A panel may find the guidance on remediation and insight to guidance on remediation helpful in assessing how likely it is that incidents may recur.
Otherwise in the public interestBack to top
As part of their assessment of risk, a panel will consider all the elements of what constitutes the public interest.
One element is promoting and maintaining public confidence in nurses and midwives. It would be relatively rare for an interim order to be made only on the grounds that an order is otherwise in the public interest, if there is no evidence of a risk of harm to patients, so the threshold for imposing an interim order solely on this ground is high.
A panel would have to be satisfied that public confidence in the profession could be seriously damaged by the nurse or midwife continuing to practise without restriction while their case is being investigated, and where necessary, prepared for a hearing.

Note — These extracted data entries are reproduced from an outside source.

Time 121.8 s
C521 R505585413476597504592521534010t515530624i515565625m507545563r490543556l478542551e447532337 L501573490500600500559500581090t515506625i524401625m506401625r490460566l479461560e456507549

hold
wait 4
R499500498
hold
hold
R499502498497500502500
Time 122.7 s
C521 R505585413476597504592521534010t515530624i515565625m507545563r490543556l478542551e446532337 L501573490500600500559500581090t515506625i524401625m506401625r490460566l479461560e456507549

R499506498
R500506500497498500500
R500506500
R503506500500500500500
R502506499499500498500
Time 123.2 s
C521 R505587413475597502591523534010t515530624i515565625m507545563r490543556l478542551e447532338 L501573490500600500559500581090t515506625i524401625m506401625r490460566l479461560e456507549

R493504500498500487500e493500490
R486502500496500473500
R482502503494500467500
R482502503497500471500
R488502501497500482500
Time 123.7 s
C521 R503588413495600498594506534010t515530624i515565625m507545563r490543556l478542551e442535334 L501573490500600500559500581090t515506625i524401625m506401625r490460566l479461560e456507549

In which case the panel should set out the nature and seriousness of any damage to the reputation of the professions that would result if an order was not made.
Then it would weigh the likelihood of serious damage to public confidence in the professions if the nurse or midwife were allowed to continue to practise, against the interests of the nurse or midwife; this will ensure their decision is proportionate.
Considering the interests of the nurse or midwife includes considering their right to practise unrestricted, damage to their own professional reputation, and their ability to address any concerns through demonstrating safe practice (although this may be less relevant in cases that do not relate to the nurse or midwife’s clinical ability).
In the nurse or midwife's own interestsBack to top
In some cases there may be some evidence that the nurse or midwife’s work is adversely affecting their health and there is potential for this to impact their ability to practise safely.
Panels need to be aware of this as where this evidence exists it may suggest that an interim order is in the interests of the individual to protect their health.
1 George v GMC  EWHC 1124 Admin
2 Fairness at the interim stage doesn’t require formal witness evidence to be presented. Perry v NMC  EWCA Civ 145 at paragraph 33
3 This is because the prosecution services have made an independent decision, applying a higher evidential threshold, and it is reasonable for us to rely on their assessment of the evidence. The fact of police involvement on its own is unlikely to be sufficient to establish a case unless there has been a charging decision, or we have some information about the underlying evidence to support the concerns being investigated.